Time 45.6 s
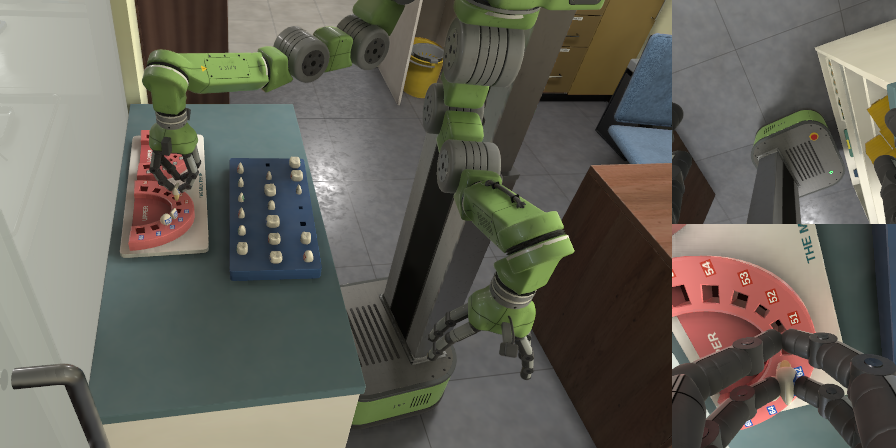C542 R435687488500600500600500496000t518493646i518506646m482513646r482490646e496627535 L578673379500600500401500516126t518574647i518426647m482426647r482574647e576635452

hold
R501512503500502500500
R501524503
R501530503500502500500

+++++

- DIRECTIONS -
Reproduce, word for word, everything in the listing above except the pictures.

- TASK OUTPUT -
Time 45.6 s
C542 R435687488500600500600500496000t518493646i518506646m482513646r482490646e496627535 L578673379500600500401500516126t518574647i518426647m482426647r482574647e576635452

hold
R501512503500502500500
R501524503
R501530503500502500500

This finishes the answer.